Meanwhile, the trio still has no idea what they will do with the money they got from the recovered briefcase, but Jamin is worried about Castro due to the said thing. While the personnel is leaving for Manila, Castro tells Mayor Valle about the briefcase, and the latter makes a deal with him. Castro agrees to the deal and admits to him that he was fed up with living in the camp. Worried about the rumors, Mesiong said that the money now belonged to the trio themselves, and he would threaten to kill them if someone wanted to take back the money they got from the briefcase.

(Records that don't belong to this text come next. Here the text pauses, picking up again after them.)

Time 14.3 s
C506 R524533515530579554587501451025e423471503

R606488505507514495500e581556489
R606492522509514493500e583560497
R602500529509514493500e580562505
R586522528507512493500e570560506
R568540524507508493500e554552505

At the town's center, or "poblacion", the townsfolk gathered together at the Anti-Rat Campaign, and Mayor Valle was present at the event. As the town secretary began to talk, Mayor Valle began creating a plan to take back the briefcase with Santos, who had second thoughts about the plan he had created. On the following day, Mayor Valle returns to the camp and talks with the other men, especially Castro, about the plan privately. Moments later, Ponsoy, Mesiong, Jamin, and the rest of the loggers return home, but at night, things get even worse. A group of men, whose heads were covered with bayong, began terrorizing the village, kidnapping the trio one by one, and when Didong came to check at Mesiong's house, he was shot to death, leading to the panic of the villagers and soldiers. After Santos informed Mayor Valle of the success and started to regret it, the latter told the former that there would be no back-outs in the mission. The following morning, Mayor Valle furiously arrived at the camp and asked Captain Salgado where Castro was.

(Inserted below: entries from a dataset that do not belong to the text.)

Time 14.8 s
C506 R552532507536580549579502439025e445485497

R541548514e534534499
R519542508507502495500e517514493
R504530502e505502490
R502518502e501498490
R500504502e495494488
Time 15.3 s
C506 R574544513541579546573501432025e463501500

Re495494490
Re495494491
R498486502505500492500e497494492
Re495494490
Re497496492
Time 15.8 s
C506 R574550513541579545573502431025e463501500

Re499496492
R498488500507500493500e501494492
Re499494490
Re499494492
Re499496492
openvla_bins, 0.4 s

Within the mountains, the trio was tied up and held hostage by the men led by Castro, whom Captain Salgado had noticed had shown unusual behavior in the previous days. Ponsoy, Mesiong, and Jamin were tortured and interrogated by Castro one by one, and he asked where the briefcase was. On the day of Didong's funeral, a group of Hukbalahap arrived in the village, but they told them that they were not involved in the crime of kidnapping the trio and Didong's death. Later on, the trio continued to be tortured one by one while their whole bodies (except their heads) were buried in the ground until the captors decided to kidnap Jamin's lover, Ising. In the village, Pinang and Ada begin to realize and suspect that Castro was involved in the kidnapping of their husbands, while the latter also realizes that Mayor Valle is a liar and untrustable.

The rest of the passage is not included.